Since D and N are pre-defined Mathematica function names, do some variable substitutions. Since the resulting system seems to take a long time and since some of your functions are simple linear combinations of others, do some function substitutions.

In[1]:= Simplify[{a[t] + c[t] - f[t] == 0, d[t] + e[t] + f[t] - i[t] == 0, 2 g[t] + h[t] == 0,
   a[t] - e[t] == 0, 2 d[t] + e[t] - h[t] == 0, a'[t]/3 + c'[t] == capN*2 a[t], 
   d'[t]/3+e'[t]/2+f'[t] == capD*(d[t]+e[t]) - e[t], g'[t]/3+h'[t]/2+i'[t] == capM*i[t]-capA} //.
   {a[t] -> e[t], a'[t] -> e'[t],
    h[t] -> -2 g[t], h'[t] -> -2 g'[t],
    f[t] -> a[t] + c[t], f'[t] -> a'[t] + c'[t], 
    i[t] -> d[t] + 2 a[t] + c[t], i'[t] -> d'[t] + 2 a'[t] + c'[t],
    g[t] -> - d[t] - e[t]/2, g'[t] -> -d'[t] - e'[t]/2}]

Out[1]= {True, True, True, True, True, 6 capN e[t] == 3 c'[t] + e'[t], 
 6 capD d[t] + 6 (-1 + capD) e[t] == 6 c'[t] + 2 d'[t] + 9 e'[t], 
 capA + c'[t] + (5 d[t])/3 + (7 e'[t])/3 == capM (c[t] + d[t] + 2 e[t])}

Then this

In[2]:= DSolve[{6 capN e[t] == 3 c'[t]+e'[t], 6 capD d[t]+6 (-1+capD) e[t] == 6 c'[t]+2 d'[t]+9 e'[t], 
  capA + c[t] + (5 d'[t])/3 + (7 e'[t])/3 == capM (c[t] + d[t] + 2 e[t])}, {c[t], d[t], e[t]}, t]
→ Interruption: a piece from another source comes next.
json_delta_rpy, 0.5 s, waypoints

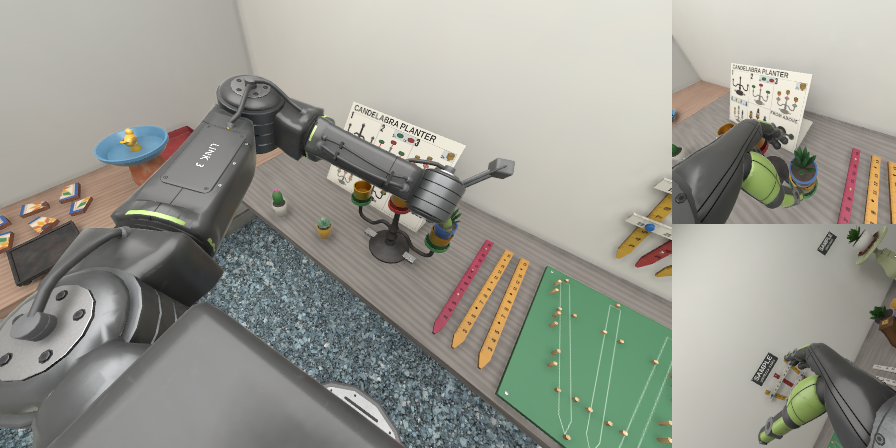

solves in a couple of seconds. Unfortunately the result is large and complicated, but with some study you might be able to see how to simplify this greatly. Then you can use that result to determine each of the functions that were eliminated.